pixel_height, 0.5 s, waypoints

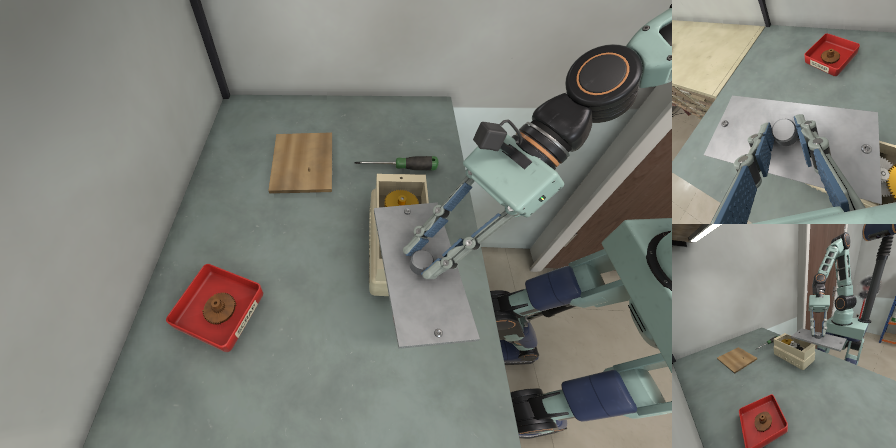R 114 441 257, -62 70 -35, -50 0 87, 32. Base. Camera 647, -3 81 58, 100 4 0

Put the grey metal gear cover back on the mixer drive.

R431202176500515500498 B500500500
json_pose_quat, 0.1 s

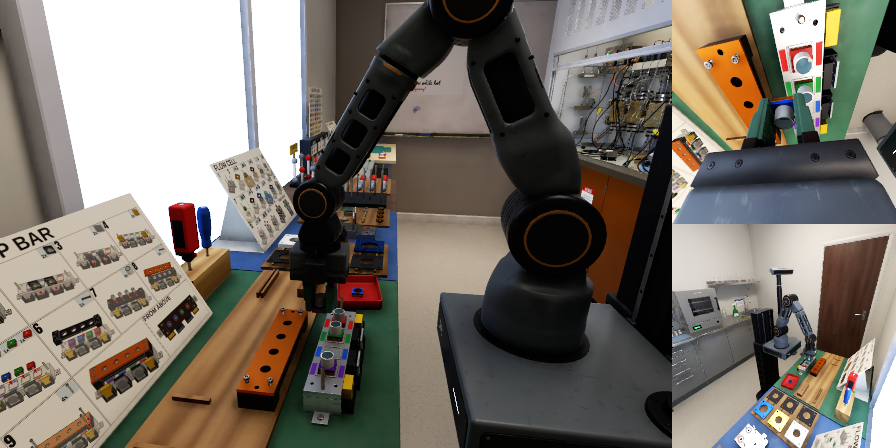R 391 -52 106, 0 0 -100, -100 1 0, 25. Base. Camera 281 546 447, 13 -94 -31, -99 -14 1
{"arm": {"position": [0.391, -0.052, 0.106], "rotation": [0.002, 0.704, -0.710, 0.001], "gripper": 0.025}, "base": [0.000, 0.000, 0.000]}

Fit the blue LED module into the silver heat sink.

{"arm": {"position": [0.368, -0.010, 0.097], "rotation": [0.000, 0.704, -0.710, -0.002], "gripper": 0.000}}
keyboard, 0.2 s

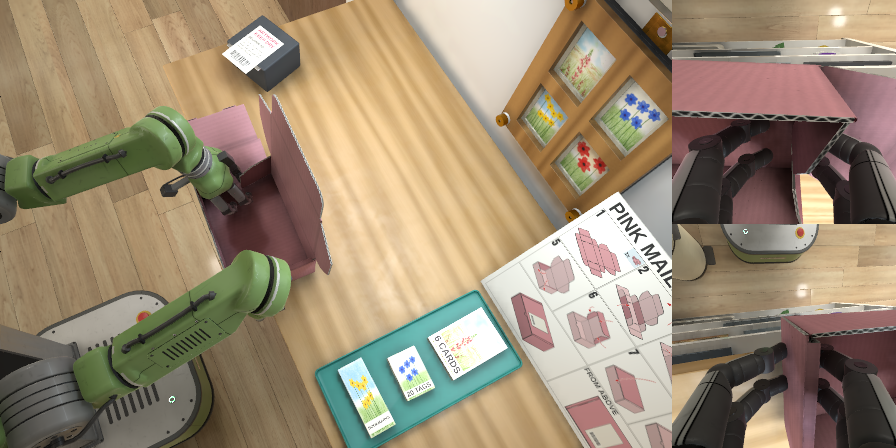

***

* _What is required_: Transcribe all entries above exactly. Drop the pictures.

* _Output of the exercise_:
pixel_height, 0.5 s, waypoints

R 114 441 257, -62 70 -35, -50 0 87, 32. Base. Camera 647, -3 81 58, 100 4 0

Put the grey metal gear cover back on the mixer drive.

R431202176500515500498 B500500500
json_pose_quat, 0.1 s

R 391 -52 106, 0 0 -100, -100 1 0, 25. Base. Camera 281 546 447, 13 -94 -31, -99 -14 1
{"arm": {"position": [0.391, -0.052, 0.106], "rotation": [0.002, 0.704, -0.710, 0.001], "gripper": 0.025}, "base": [0.000, 0.000, 0.000]}

Fit the blue LED module into the silver heat sink.

{"arm": {"position": [0.368, -0.010, 0.097], "rotation": [0.000, 0.704, -0.710, -0.002], "gripper": 0.000}}
keyboard, 0.2 s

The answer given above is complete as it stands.